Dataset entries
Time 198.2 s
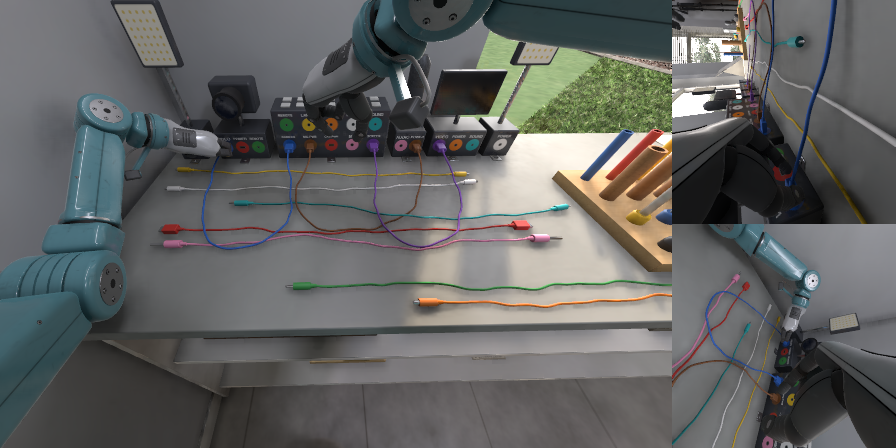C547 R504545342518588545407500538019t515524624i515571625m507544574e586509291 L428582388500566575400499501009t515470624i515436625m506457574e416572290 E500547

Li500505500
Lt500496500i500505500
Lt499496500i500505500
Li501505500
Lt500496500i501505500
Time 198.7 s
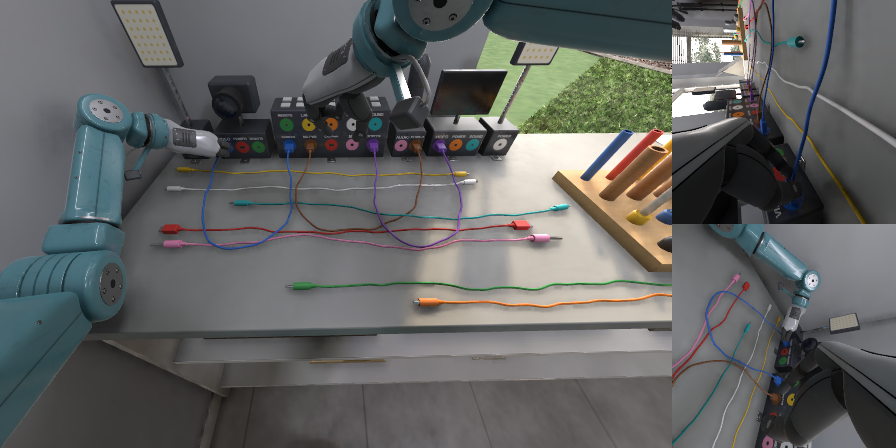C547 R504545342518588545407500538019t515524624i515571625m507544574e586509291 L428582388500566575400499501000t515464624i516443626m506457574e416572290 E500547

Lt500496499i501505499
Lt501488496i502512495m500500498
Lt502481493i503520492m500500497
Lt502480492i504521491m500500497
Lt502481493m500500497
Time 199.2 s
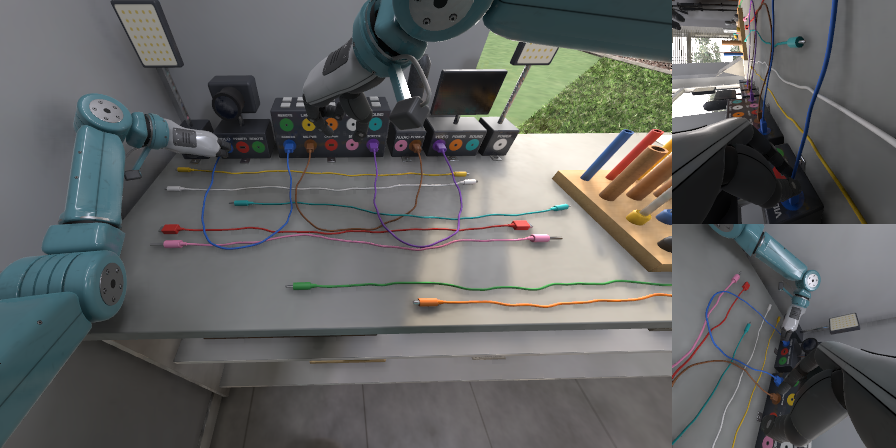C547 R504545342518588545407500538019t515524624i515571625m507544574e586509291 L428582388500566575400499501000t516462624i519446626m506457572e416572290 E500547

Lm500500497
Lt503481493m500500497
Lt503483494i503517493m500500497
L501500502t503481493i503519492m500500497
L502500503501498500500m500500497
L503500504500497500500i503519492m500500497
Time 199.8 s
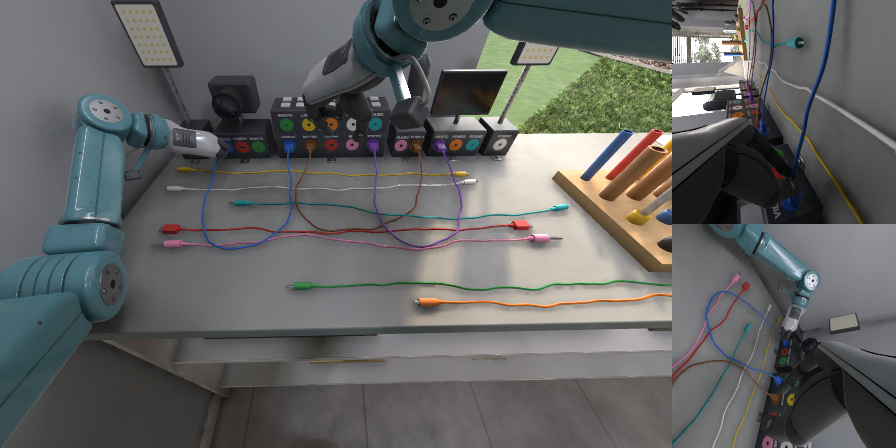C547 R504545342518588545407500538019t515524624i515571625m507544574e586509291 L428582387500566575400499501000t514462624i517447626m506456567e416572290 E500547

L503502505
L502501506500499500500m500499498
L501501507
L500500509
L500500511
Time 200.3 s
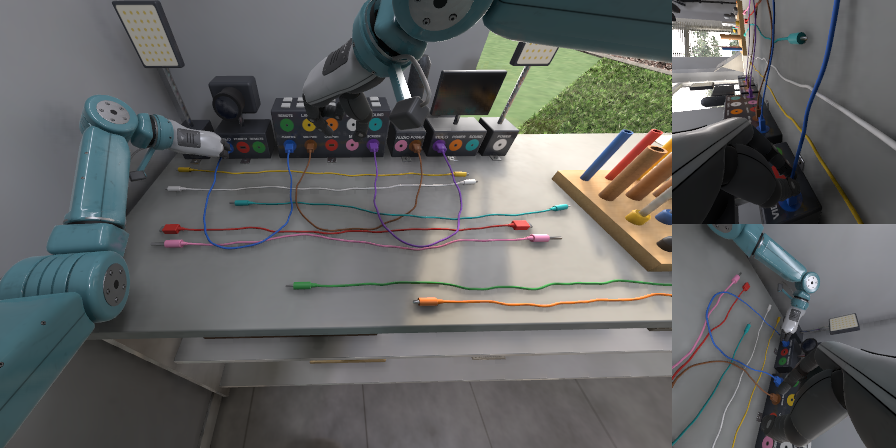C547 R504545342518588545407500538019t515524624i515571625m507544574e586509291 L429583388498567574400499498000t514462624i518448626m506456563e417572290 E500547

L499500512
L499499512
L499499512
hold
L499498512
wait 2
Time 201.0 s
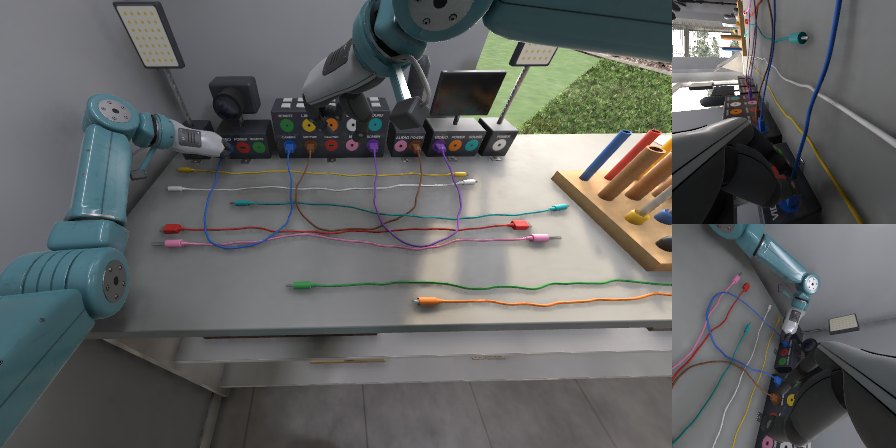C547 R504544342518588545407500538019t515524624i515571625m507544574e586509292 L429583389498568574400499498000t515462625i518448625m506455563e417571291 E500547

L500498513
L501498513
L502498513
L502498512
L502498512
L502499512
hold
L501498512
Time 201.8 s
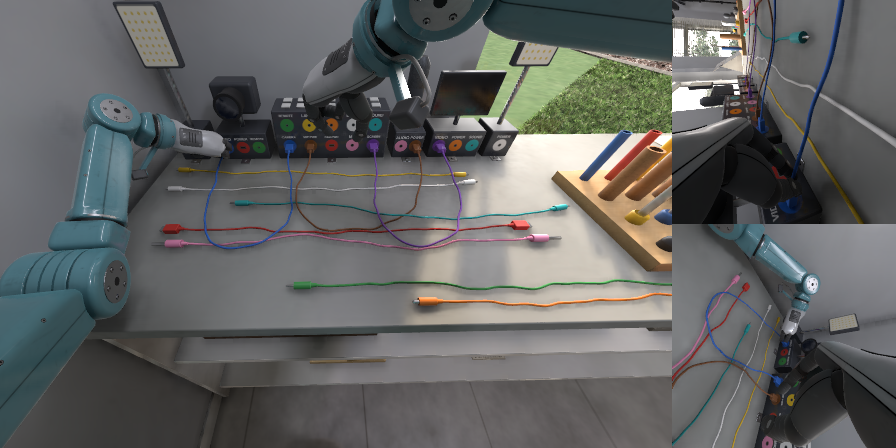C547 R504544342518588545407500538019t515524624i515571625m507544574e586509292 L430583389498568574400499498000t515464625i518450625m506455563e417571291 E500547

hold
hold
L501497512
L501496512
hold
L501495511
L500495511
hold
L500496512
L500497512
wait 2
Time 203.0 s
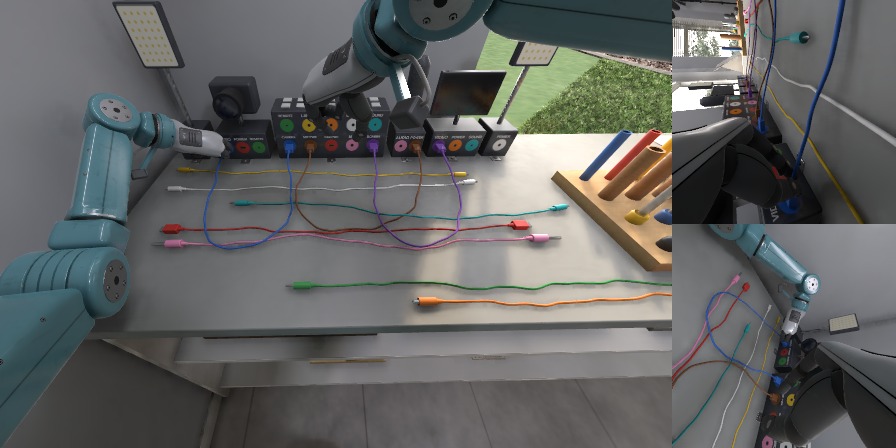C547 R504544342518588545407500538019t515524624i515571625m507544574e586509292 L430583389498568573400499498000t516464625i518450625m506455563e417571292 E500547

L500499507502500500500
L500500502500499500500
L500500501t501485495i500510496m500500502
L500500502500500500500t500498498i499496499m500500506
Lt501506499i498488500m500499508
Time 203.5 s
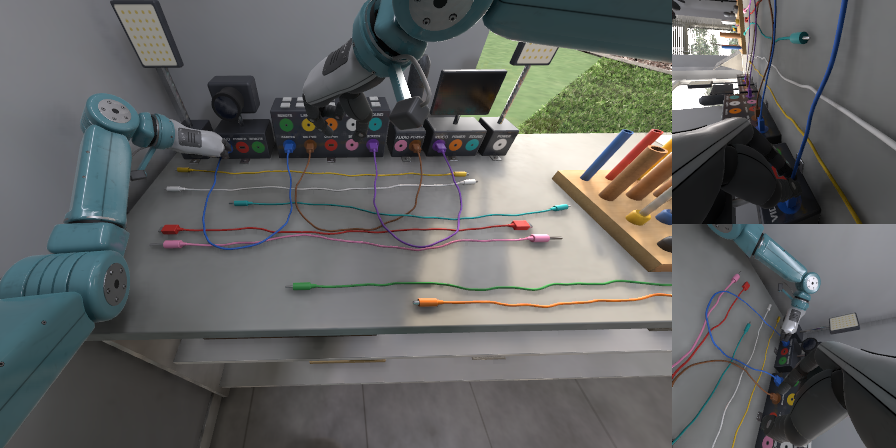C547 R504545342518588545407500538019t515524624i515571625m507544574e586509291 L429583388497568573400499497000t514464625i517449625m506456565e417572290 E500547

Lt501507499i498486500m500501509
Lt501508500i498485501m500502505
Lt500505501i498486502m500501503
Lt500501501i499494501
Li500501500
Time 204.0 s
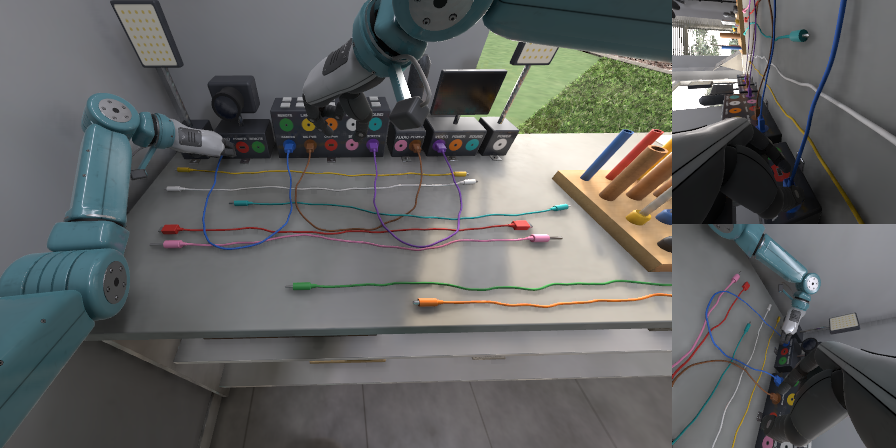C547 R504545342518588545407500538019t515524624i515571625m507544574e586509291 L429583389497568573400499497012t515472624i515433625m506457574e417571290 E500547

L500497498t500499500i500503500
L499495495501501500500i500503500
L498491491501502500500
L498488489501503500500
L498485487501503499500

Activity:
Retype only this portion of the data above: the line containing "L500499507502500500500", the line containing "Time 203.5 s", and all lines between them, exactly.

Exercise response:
L500499507502500500500
L500500502500499500500
L500500501t501485495i500510496m500500502
L500500502500500500500t500498498i499496499m500500506
Lt501506499i498488500m500499508
Time 203.5 s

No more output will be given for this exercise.